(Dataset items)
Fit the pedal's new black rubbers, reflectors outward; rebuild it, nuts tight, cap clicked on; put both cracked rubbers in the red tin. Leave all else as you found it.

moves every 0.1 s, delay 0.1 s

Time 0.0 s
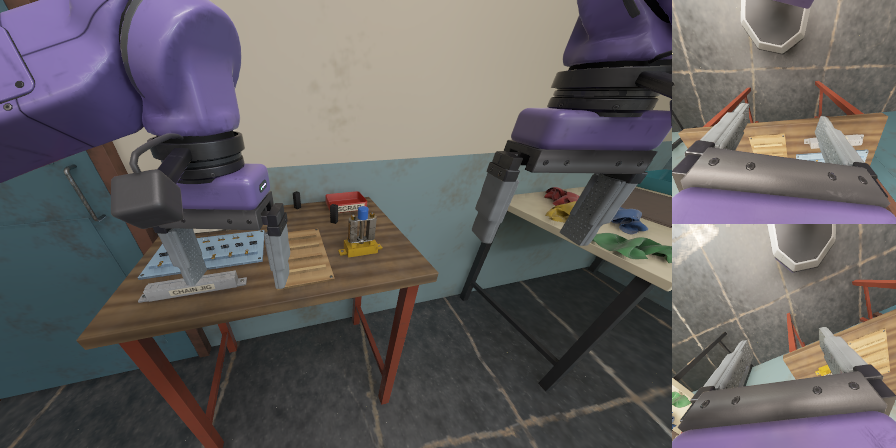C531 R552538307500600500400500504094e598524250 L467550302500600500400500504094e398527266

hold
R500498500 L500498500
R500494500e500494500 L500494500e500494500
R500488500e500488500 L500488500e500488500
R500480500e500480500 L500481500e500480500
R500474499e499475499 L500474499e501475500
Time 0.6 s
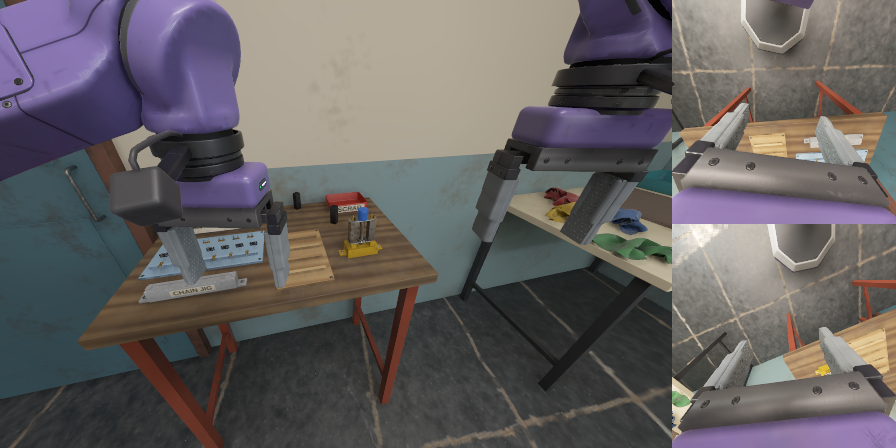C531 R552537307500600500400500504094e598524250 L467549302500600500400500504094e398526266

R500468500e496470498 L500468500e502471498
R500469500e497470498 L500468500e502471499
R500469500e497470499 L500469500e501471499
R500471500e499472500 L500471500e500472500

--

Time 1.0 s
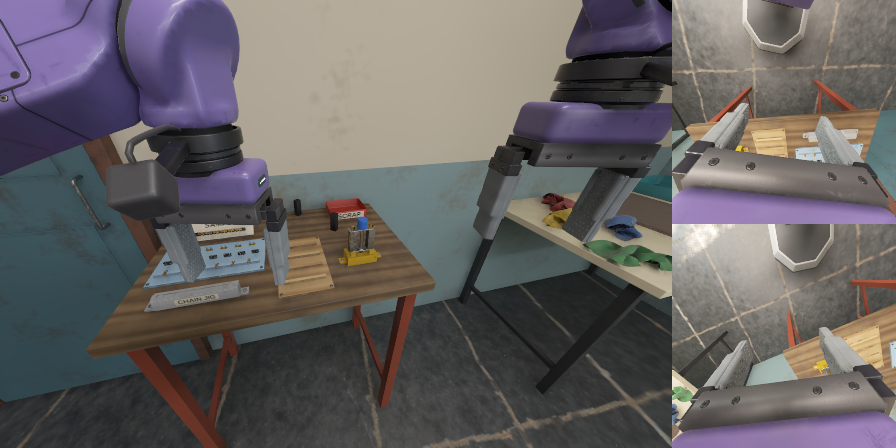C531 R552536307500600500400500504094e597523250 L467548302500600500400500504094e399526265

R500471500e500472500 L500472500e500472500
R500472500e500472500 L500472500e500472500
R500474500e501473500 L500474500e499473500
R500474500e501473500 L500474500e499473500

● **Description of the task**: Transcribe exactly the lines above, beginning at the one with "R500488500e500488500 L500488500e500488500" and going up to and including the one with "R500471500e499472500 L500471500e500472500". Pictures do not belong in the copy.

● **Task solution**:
R500488500e500488500 L500488500e500488500
R500480500e500480500 L500481500e500480500
R500474499e499475499 L500474499e501475500
Time 0.6 s
C531 R552537307500600500400500504094e598524250 L467549302500600500400500504094e398526266

R500468500e496470498 L500468500e502471498
R500469500e497470498 L500468500e502471499
R500469500e497470499 L500469500e501471499
R500471500e499472500 L500471500e500472500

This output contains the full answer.